We looked at various options,” said Iqbal Padda, executive vice president in charge of the global supply chain at Lego, noting that at the start, it was widely accepted “that it has to be China.” Ms. Schauer said Playmobil, a family-owned company in Zirndorf, Germany, faced intense pressure to move production to China. Most of the industry was moving there, she said, and German banks did not want to lend money to companies to build toy factories at home.What the companies discovered, though, was while China’s unit labor costs were a fraction of those in the West — the equivalent of $1.50 an hour compared with $30 an hour in western Germany — the distance between China and the companies’ biggest markets eroded some of that cost advantage. In addition, Lego and Playmobil need to respond quickly to fickle consumer demand. To ramp up the production of a surprise hit — a Playmobil World Cup soccer player, for example — would be costly in China, where factories are set up to churn out vast volumes of toys with long lead times.




“Toys are not the fashion business, but they are like the fashion business,” Mr. Padda said. “The need to be able to react to what is going on in the market made us choose” Europe. Today, Lego makes 65 to 70 percent of its bricks at a high-technology factory near its headquarters in Billund, Denmark. To save money, the company, which has struggled in recent years, is shifting production to two plants in Hungary run by Flextronics, a Singapore-based electronics manufacturer. A new Flextronics plant will open in Juárez, Mexico, this fall.Less than 3 percent of Lego’s production comes from China, and it has no plans to set up a factory there. Ravensburger said it produces 85 percent of its toys in its home factory in Germany and a company-owned plant in the Czech Republic. “In-house production,” it said, “provides the best possible quality control for us.” Playmobil, a third the size of Lego and a tenth that of Mattel, has also resisted outsourcing, except for a few electronic parts, like the flashing light atop its police car, which is made in China.

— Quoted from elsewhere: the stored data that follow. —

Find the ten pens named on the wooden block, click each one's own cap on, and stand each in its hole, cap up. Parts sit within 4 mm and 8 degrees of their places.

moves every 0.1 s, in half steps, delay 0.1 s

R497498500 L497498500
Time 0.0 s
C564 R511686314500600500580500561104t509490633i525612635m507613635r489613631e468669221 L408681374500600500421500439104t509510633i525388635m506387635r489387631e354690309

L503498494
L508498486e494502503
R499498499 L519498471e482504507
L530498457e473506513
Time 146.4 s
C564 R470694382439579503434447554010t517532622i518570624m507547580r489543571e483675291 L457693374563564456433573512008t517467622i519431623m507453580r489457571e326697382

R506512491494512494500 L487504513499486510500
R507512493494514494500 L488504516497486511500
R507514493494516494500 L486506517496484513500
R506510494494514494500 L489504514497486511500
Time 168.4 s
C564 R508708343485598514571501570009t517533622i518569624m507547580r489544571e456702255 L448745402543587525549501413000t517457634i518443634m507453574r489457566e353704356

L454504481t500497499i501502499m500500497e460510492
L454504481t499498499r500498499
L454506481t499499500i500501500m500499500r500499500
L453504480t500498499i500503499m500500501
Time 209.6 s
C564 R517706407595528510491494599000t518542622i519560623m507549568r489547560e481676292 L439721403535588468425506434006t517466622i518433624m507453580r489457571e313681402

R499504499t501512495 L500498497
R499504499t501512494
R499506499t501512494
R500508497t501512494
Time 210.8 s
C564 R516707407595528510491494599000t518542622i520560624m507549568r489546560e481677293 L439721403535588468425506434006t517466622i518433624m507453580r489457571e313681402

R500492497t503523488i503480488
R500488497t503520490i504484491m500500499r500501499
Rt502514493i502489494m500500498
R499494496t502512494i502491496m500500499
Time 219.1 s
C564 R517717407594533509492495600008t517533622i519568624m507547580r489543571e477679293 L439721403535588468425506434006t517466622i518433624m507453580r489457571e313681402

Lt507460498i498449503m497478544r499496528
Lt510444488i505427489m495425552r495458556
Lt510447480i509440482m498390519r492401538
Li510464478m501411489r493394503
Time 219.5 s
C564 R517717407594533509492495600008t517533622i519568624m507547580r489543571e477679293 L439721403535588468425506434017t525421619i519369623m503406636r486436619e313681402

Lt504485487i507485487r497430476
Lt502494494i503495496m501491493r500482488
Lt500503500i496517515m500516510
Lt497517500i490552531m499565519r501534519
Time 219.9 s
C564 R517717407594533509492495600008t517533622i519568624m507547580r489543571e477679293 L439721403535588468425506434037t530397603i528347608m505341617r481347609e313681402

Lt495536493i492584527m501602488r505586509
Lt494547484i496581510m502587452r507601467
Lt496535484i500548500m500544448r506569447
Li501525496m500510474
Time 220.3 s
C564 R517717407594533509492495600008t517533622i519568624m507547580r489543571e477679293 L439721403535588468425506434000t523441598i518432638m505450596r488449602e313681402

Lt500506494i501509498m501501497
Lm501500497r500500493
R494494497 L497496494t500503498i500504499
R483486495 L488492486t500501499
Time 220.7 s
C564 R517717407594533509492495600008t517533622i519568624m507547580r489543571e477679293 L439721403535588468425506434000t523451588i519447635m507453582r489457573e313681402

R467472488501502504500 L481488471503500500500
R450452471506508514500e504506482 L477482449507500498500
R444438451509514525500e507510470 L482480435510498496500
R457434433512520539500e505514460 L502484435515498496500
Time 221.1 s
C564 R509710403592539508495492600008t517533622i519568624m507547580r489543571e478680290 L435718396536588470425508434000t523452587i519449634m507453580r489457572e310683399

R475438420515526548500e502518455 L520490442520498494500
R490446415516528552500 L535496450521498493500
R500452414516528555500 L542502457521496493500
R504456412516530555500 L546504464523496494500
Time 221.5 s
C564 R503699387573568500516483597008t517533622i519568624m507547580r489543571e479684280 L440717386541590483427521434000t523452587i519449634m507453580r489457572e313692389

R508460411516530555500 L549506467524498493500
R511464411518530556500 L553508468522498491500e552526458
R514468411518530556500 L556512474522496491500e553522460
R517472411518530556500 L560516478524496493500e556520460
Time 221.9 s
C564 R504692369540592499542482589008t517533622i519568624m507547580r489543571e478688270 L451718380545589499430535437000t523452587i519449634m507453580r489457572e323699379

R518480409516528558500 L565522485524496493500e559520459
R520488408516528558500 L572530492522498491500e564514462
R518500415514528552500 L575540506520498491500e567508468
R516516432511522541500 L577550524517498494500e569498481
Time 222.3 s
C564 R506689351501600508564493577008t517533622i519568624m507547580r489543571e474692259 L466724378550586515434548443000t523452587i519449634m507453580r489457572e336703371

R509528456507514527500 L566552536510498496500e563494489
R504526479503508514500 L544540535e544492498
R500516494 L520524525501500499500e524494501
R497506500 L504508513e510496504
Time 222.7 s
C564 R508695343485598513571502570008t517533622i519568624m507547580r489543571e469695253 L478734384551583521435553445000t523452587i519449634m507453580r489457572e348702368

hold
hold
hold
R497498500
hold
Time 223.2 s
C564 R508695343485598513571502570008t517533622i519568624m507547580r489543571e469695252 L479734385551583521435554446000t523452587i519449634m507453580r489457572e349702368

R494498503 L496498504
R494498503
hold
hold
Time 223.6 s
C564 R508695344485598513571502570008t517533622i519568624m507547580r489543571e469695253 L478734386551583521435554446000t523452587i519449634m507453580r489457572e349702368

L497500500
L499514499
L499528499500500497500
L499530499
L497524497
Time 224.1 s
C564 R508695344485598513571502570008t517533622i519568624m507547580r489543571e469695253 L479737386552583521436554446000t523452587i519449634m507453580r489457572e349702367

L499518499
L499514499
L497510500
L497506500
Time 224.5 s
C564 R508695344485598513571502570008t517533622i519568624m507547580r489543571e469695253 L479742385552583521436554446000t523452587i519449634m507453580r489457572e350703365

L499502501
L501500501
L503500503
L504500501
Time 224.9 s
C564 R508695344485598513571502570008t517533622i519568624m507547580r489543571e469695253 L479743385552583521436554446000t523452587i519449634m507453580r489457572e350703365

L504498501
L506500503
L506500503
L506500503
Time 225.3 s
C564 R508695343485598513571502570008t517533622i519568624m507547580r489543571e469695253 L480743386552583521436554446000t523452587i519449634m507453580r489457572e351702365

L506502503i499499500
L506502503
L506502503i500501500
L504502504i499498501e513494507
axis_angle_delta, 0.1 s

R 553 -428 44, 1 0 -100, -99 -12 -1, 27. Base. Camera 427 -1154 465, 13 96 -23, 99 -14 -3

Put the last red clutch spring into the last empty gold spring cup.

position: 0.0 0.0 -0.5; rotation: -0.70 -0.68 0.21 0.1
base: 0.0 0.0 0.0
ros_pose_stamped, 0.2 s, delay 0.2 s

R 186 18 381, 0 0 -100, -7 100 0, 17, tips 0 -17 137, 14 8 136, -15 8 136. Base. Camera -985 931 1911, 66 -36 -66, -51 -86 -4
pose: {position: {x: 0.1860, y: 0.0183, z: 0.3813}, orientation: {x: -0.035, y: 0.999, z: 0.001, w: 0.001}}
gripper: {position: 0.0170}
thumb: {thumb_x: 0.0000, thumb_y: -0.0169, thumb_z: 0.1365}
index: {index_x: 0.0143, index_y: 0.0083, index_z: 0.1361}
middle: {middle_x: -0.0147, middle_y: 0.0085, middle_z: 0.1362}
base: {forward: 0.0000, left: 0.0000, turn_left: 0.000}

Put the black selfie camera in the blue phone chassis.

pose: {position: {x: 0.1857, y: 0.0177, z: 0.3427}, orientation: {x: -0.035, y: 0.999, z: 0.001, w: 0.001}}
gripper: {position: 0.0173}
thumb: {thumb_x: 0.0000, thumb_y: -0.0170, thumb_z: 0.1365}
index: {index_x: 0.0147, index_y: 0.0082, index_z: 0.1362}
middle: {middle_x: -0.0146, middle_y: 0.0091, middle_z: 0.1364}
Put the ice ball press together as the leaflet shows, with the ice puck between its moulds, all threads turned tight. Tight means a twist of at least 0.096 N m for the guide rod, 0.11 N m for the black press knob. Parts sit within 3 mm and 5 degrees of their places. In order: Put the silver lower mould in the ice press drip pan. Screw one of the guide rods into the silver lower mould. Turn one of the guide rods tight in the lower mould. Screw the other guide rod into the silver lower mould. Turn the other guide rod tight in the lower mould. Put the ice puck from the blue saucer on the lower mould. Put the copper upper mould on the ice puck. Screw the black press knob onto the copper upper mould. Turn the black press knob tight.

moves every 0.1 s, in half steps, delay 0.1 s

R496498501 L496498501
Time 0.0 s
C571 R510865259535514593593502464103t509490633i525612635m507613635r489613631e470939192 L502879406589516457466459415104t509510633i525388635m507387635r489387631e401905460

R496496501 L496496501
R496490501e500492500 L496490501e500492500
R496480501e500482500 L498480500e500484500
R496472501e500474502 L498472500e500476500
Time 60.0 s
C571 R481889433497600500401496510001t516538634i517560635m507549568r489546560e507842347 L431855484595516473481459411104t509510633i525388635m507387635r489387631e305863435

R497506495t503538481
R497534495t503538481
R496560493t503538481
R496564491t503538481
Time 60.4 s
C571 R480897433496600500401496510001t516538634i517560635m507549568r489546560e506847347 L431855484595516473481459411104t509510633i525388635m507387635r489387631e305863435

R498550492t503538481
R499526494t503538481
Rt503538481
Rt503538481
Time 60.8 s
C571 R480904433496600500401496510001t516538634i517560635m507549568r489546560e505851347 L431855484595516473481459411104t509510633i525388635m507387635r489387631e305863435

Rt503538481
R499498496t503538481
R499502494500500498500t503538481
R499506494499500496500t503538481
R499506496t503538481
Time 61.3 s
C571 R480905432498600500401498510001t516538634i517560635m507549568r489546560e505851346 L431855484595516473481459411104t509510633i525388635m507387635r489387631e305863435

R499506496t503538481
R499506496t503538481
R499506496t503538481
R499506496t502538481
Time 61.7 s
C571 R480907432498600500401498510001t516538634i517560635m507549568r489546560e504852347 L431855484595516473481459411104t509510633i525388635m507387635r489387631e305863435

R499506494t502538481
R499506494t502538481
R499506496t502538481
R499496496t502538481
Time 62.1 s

In addition to a flagship factory near its Bavarian headquarters, it owns two plants in Malta and the Czech Republic.Sales of Playmobil toys are growing at a double-digit rate, Ms. Schauer said. In a twist, it plans to export its European-made toys to Chinese cities like Shanghai and Beijing next year.Still, Playmobil and its European rivals are not about to gloat over Mattel’s misfortune.“We don’t want to throw stones, in case we’re sitting in a glass house,” said Ms. Schauer, whose company last had a recall in the United States in 1982, involving toys made by an American contractor.Playmobil’s medieval knights and Roman warriors are coated with shiny paint — brilliant reds, jaunty yellows and such — which Ms. Schauer said contained lead, albeit well below levels hazardous to children. To ensure the safety of its coating process, she said, Playmobil kept close watch over its manufacturing process. It is clear that Europeans trust Chinese contractors less than their own employees.




In a statement on Playmobil’s Web site, its founder, Horst Brandstätter, said, “Outstanding quality can only be reached when production is carried out under one’s own eyes, by people who have developed brand awareness over a long time, and learned to produce the highest quality.” As Ms. Schauer put it: “You cannot blindly believe in German manufacturing. But when you are so close to the factory, you can jump in your car and be there in 20 minutes.” Not all Europeans agree that factories need to be nearby. Brio, based in Malmo, Sweden, moved the bulk of its production to China in 2004 after it passed from family ownership to a Swedish investment firm. But the chief executive, Thomas Brautigam, said the company exerted rigorous quality control over its three factories in Guangdong Province.“We checked every single paint jar when this happened, but found no problems,” he said, referring to the Mattel lead recall.Brio, Mr. Brautigam said, adhered to stricter quality standards than the industry norm and chose Chinese partners that abided by those standards, even if it meant forgoing the lowest-cost option.